Have you ever wondered what it would be like to earn your degree online from an accredited college?
Are you curious about the stats which reveal that, from 2007 to 2008, about 4.3 million students took an online course?[i] You should be! Below are some of the benefits of an online college degree program.
Online college degree programs, as the name suggests, allow you to earn your college degree online. Some colleges offer hybrid classes—where you take a portion of the course online and show up in-person at other times. Other degree programs are earned entirely by e-learning. If you want to learn about online degree options tailored to your interests, click here to fill out our quick and easy form. EarnMyDegree.com can help you find the degree that’s right for you!
What to Expect
For students who are interested in earning their entire degree via distance learning, they will probably engage in online class assignments and class message boards, and maybe even read online if their professors require e-books over traditionally expensive textbooks.
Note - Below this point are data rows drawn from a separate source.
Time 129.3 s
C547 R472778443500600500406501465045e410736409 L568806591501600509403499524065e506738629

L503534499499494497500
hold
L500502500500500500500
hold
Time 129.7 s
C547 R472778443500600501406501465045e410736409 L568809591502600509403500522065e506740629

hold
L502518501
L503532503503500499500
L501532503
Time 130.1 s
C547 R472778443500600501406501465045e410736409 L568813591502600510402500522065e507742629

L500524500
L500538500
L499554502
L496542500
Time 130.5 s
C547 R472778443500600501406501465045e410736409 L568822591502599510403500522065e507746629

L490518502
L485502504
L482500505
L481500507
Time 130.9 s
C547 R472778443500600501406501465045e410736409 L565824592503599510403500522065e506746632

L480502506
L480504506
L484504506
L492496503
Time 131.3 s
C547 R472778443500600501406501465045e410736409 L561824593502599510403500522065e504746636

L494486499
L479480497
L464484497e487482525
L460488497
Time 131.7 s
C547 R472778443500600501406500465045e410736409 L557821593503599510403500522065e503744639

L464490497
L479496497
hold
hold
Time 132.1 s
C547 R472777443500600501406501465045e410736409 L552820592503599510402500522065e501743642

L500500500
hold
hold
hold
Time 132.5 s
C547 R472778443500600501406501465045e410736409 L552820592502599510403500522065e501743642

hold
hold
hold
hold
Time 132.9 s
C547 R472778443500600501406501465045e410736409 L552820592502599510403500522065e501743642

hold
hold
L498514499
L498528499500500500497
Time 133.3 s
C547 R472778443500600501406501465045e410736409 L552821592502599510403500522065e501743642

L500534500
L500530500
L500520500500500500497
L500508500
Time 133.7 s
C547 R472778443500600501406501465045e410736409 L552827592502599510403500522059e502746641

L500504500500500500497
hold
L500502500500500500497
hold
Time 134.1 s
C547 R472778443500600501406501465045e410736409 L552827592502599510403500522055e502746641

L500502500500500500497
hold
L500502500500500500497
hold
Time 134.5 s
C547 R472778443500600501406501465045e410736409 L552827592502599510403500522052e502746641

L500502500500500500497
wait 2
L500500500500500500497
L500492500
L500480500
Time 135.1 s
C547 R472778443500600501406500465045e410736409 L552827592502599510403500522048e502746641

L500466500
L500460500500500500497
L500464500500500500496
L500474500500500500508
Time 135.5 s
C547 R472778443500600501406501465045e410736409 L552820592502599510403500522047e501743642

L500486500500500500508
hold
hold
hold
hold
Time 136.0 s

Communication may take many forms such as emailing, chat rooms, and instant messaging. Social media and technology enable students, peers, and professors to get in touch almost instantly. It may not be uncommon for you to watch podcasts as part of a lecture, view Power Point presentations, or participate in online study jams. You may even be able to accomplish all of this from the comfort of your own home!
You are usually put in touch with an online class manager who will guide you through the process of creating an online profile and username for class discussions. Often, course syllabi are posted online, too, so it is more convenient to just log in to your computer and see what reading assignments or homework you have to do and when you should have it done by.
You’re Not Alone
Don’t think that just because you have decided to earn your college degree online that you are alone. You’re not. In addition to making friends from all over the globe, you should have a strong support network in place in the form of online advisors and professors who are just an email away. If you need tech support, there is generally a number to call for help. Additionally, because many students who enroll in online college degree programs also work part or full-time, many online accredited colleges understand this reality and have advisors who are able to speak to you when it’s convenient for you—whether it is nights or weekends. You might form online study groups with your study buddies who you were introduced to during the first week of online classes.
Student Centered Learning
Earning your degree online may be a great chance for someone who is typically shy to feel confident about participating in class discussions. You also may have the option to set your own schedule. While you might have deadlines, just as you would in a traditional class for certain projects, you may be able to control how many hours you will study per day or where you learn best—in a quiet room or in a local coffee shop.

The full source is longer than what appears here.